The inspiration for this new column came from the historic canoe journey made by Oliver Brown Award winners, Sir Alastair M Dunnett and James ( Seumas ) Adam, from Bowling on the Clyde to Skye in 1934. The expedition led to them being known as The Canoe Boys and the foodstuff which provided the back-bone of their diet, a foodstuff which had sustained Scots for centuries, was oatmeal. They preferred to have it, at least twice a day, in the form of oatmeal brose rather than as porridge. An account of how they made their brose was provided by Sir Alastair M Dunnett in 'Quest By Canoe', the story of their adventure published in 1950 and reprinted in 1995.

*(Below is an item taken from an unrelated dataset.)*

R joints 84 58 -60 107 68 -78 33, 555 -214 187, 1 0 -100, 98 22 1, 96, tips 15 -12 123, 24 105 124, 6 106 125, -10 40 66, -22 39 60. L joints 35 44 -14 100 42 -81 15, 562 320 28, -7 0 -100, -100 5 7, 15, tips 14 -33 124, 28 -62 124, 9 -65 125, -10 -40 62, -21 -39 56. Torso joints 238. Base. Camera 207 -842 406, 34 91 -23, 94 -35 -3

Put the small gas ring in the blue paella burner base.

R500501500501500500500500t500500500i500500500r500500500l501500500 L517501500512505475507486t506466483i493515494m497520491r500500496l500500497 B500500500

Oatmeal brose was the true foundation of the expedition, and the correct method of making it must be put on record. A quantity of coarse oatmeal - with salt 'to taste' as they say - is placed in a bowl and boiling water poured over it. The water must be boiling hard as it pours and there should be enough of it to just cover the oatmeal. A plate is immediately placed over the bowl like a lid. You now sit by for a few minutes, gloating. This is your brose cooking in its own steam. During this pause, slip a nut of butter under the plate and into the brose. In four or five minutes whip off the lid, stir the mass violently together, splash in some milk and eat. You will never again be happy with the wersh and fushionless silky slop which passes for porridge. This was the food whose devotees staggered the legions of Rome; broke the Norsemen; held the Border for five hundred years; and are standing fast on borders till. It is a dish for men. It also happens to taste superbly. We ate it twice a day, frequently without milk, although such a simplification demands what an Ayrshire farmer once described to me as a 'guid-gaun stomach'. He is a happy traveller who has with him a bag of oatmeal and a poke of salt. He will travel fast and far.'

SCOTCH OATMEAL. (John Inglis and Sons, Leith.) Messrs. Inglis have sent us a sample of their oatmeal, which is of most excellent quality. There is a far greater difference between the quality of different oatmeals than is generally supposed; yet the difference is very apparent where a practical test is applied. Some meals we have seen are barely crushed grains, whilst others are very little less descicated than wheaten flour. Either of these descriptions is equally objectionable to the connoisseur of Oatmeal, and are wholly different to Messrs. Inglis'a carefully-prepared speciality. The "Midlothian Oatmeal" leaves nothing to be desired, individual tastes being provided for by a supply of five degrees of coarseness. Messrs. Inglis are purveyors to the Prince of Wales. Their London agents are John Alexander and Co., 61, Mark Lane.